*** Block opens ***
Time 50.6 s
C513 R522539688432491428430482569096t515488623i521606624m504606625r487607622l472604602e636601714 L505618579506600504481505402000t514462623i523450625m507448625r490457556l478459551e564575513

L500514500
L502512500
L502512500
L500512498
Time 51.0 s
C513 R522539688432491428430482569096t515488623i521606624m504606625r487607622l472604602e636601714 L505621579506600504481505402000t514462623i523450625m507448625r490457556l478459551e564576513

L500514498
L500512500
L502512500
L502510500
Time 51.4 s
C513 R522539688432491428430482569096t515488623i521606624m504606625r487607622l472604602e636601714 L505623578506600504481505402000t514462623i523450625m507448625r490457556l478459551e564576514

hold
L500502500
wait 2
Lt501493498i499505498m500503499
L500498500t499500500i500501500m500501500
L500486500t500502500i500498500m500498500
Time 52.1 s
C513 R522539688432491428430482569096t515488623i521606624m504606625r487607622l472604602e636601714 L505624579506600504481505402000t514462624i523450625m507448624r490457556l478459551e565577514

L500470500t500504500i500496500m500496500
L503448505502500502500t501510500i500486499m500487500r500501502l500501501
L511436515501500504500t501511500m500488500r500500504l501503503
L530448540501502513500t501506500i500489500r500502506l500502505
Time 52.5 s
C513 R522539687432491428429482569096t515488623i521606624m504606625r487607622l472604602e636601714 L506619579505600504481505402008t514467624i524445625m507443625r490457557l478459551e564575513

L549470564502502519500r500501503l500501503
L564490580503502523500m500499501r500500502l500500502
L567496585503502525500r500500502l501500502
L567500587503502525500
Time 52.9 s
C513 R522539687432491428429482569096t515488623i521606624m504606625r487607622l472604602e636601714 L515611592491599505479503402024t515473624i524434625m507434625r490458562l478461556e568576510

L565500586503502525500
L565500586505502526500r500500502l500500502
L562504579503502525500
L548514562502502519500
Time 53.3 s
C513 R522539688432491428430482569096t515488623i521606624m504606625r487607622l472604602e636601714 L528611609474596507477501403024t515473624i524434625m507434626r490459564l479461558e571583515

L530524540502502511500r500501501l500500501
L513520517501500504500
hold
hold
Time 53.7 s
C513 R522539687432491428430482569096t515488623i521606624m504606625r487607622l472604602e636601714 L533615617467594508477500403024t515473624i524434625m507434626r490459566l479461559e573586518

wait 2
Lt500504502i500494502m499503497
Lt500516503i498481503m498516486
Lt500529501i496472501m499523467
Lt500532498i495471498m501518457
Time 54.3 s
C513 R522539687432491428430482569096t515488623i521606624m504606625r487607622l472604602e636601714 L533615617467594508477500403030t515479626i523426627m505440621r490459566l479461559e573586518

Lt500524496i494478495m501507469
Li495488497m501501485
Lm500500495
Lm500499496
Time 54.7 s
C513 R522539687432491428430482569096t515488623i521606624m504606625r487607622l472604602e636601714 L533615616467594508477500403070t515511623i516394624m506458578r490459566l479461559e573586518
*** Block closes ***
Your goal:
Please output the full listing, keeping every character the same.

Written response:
Time 50.6 s
C513 R522539688432491428430482569096t515488623i521606624m504606625r487607622l472604602e636601714 L505618579506600504481505402000t514462623i523450625m507448625r490457556l478459551e564575513

L500514500
L502512500
L502512500
L500512498
Time 51.0 s
C513 R522539688432491428430482569096t515488623i521606624m504606625r487607622l472604602e636601714 L505621579506600504481505402000t514462623i523450625m507448625r490457556l478459551e564576513

L500514498
L500512500
L502512500
L502510500
Time 51.4 s
C513 R522539688432491428430482569096t515488623i521606624m504606625r487607622l472604602e636601714 L505623578506600504481505402000t514462623i523450625m507448625r490457556l478459551e564576514

hold
L500502500
wait 2
Lt501493498i499505498m500503499
L500498500t499500500i500501500m500501500
L500486500t500502500i500498500m500498500
Time 52.1 s
C513 R522539688432491428430482569096t515488623i521606624m504606625r487607622l472604602e636601714 L505624579506600504481505402000t514462624i523450625m507448624r490457556l478459551e565577514

L500470500t500504500i500496500m500496500
L503448505502500502500t501510500i500486499m500487500r500501502l500501501
L511436515501500504500t501511500m500488500r500500504l501503503
L530448540501502513500t501506500i500489500r500502506l500502505
Time 52.5 s
C513 R522539687432491428429482569096t515488623i521606624m504606625r487607622l472604602e636601714 L506619579505600504481505402008t514467624i524445625m507443625r490457557l478459551e564575513

L549470564502502519500r500501503l500501503
L564490580503502523500m500499501r500500502l500500502
L567496585503502525500r500500502l501500502
L567500587503502525500
Time 52.9 s
C513 R522539687432491428429482569096t515488623i521606624m504606625r487607622l472604602e636601714 L515611592491599505479503402024t515473624i524434625m507434625r490458562l478461556e568576510

L565500586503502525500
L565500586505502526500r500500502l500500502
L562504579503502525500
L548514562502502519500
Time 53.3 s
C513 R522539688432491428430482569096t515488623i521606624m504606625r487607622l472604602e636601714 L528611609474596507477501403024t515473624i524434625m507434626r490459564l479461558e571583515

L530524540502502511500r500501501l500500501
L513520517501500504500
hold
hold
Time 53.7 s
C513 R522539687432491428430482569096t515488623i521606624m504606625r487607622l472604602e636601714 L533615617467594508477500403024t515473624i524434625m507434626r490459566l479461559e573586518

wait 2
Lt500504502i500494502m499503497
Lt500516503i498481503m498516486
Lt500529501i496472501m499523467
Lt500532498i495471498m501518457
Time 54.3 s
C513 R522539687432491428430482569096t515488623i521606624m504606625r487607622l472604602e636601714 L533615617467594508477500403030t515479626i523426627m505440621r490459566l479461559e573586518

Lt500524496i494478495m501507469
Li495488497m501501485
Lm500500495
Lm500499496
Time 54.7 s
C513 R522539687432491428430482569096t515488623i521606624m504606625r487607622l472604602e636601714 L533615616467594508477500403070t515511623i516394624m506458578r490459566l479461559e573586518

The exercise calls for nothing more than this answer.